Would the spread of the continents have anything to do with lack of oxygen? The underwater rift may have had more to do with high temps than CO2.
http://www.dinosauria.com/dml/maps.htm

ShrNfr
May 17, 2011 9:54 am

Adelaide? Perhaps he is the present holder of the Barrie Harrop chair at that august university.

wobble
May 17, 2011 9:57 am

Actually, a sledge hammer is very small and light compared to the massiveness of the ecosystem.
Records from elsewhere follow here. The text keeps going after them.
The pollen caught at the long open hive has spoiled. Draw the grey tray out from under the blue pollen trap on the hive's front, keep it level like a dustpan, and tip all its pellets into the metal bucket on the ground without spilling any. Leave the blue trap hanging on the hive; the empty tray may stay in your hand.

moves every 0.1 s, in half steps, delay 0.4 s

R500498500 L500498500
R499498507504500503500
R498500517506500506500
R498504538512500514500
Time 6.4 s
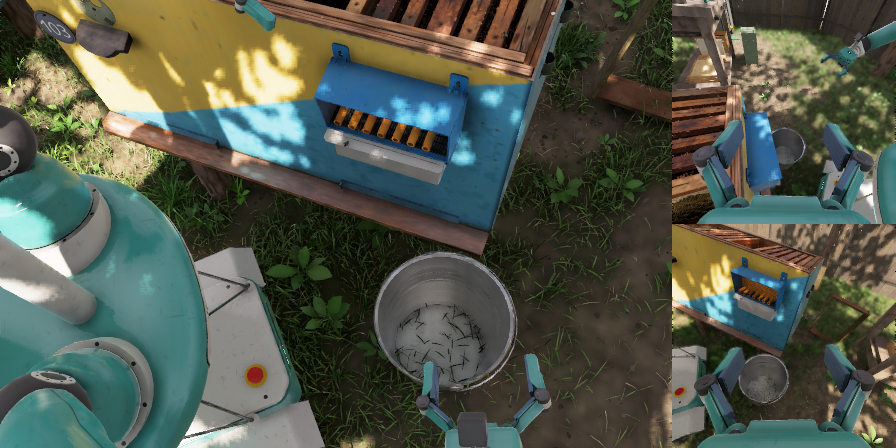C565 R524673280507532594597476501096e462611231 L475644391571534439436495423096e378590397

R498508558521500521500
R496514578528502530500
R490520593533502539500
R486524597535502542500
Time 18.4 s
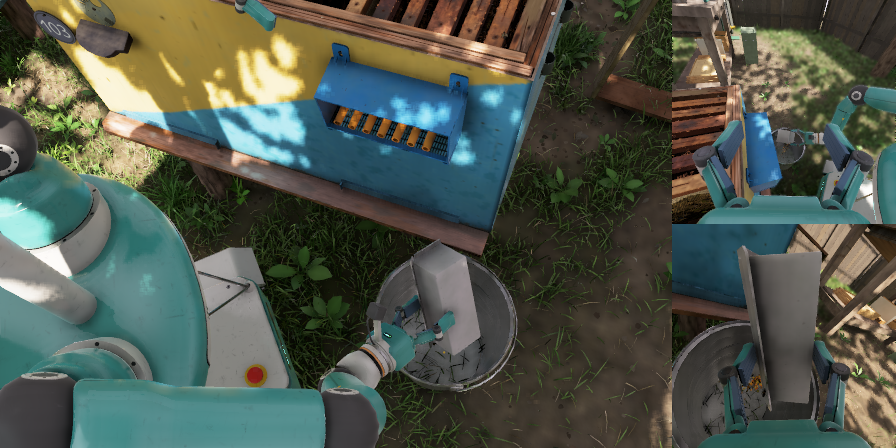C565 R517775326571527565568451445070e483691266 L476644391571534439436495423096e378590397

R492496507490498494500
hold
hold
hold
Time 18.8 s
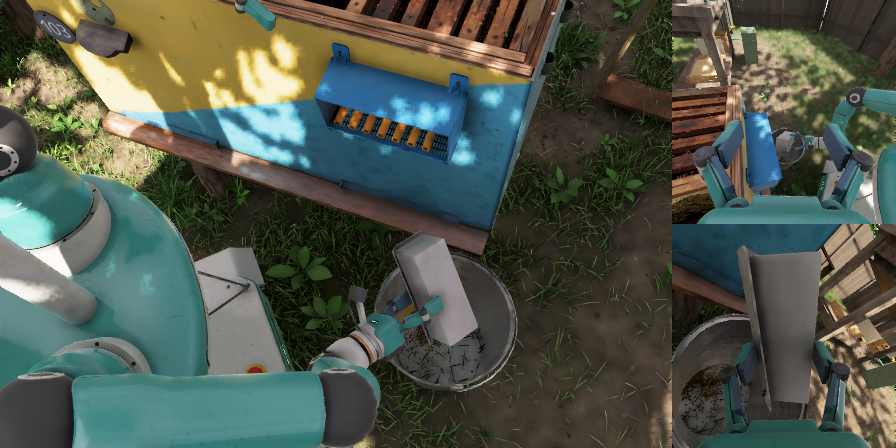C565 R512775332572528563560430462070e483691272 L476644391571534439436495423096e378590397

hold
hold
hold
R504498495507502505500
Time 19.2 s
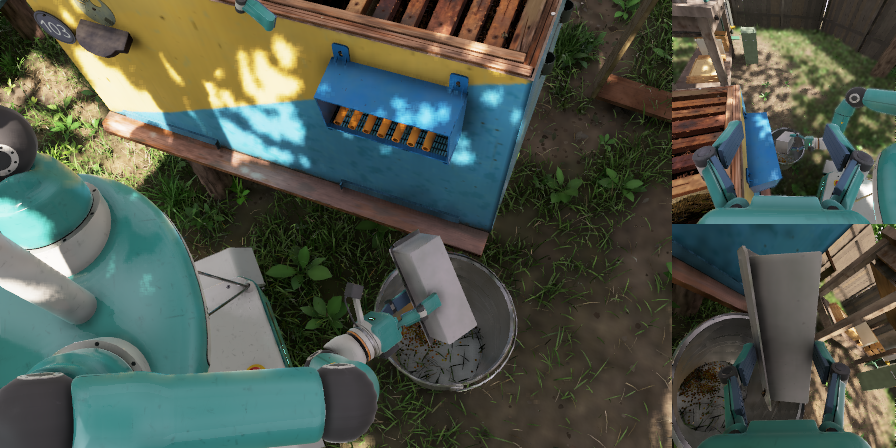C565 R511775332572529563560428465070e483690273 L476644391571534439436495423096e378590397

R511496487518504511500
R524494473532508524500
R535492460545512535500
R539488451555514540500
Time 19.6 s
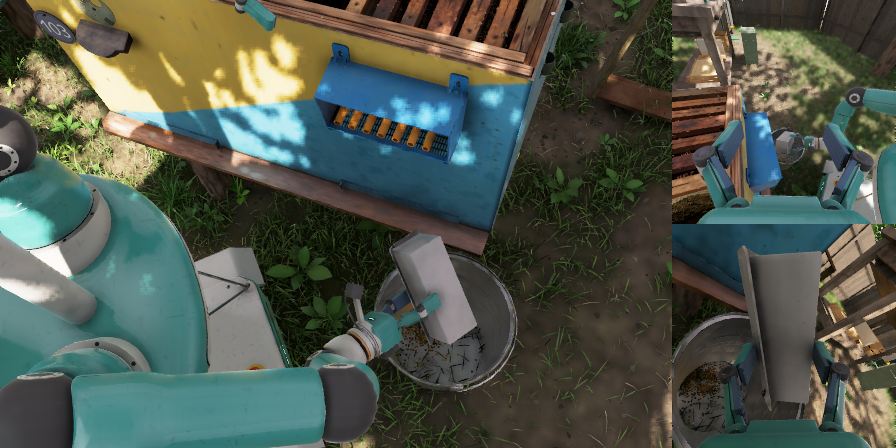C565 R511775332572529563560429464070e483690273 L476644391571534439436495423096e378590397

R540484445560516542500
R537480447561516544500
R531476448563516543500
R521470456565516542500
Metaphor fail.

cedarhill
May 17, 2011 9:59 am

If Kennedy digs a few more cores he’ll show that Co2 was the cause of the Big Bang and that we’re perilously to causing another Big Bang with our SUV’s.

JAE
May 17, 2011 10:01 am

“These are areas of water that are lacking in oxygen and are suffering from increases of CO2, rising temperatures, nutrient run-off from agriculture and other factors.”
“…suffering from increases in CO2?”
It appears that they are saying that the levels of CO2 in the ocean are going up as the water heats; which is backwards. If that is what they are saying, the editor should not utilize those peer-reviewers anymore.

Sean
May 17, 2011 10:01 am

“They found a significant amount of organic material – marine life – buried within deoxygenated layers of the sediment.” does not necessarly mean they die due to the deoxygenate. It could mean the area was so fertile and full of life, more died there. It could also mean the same number died as usual but were just better preserved.

Richard111
May 17, 2011 10:04 am

Wasn’t that about the time when the volcanic activity produced the Deccan Traps? That lasted quite a few hundreds of years, must’ve had quite an effect on the biosphere.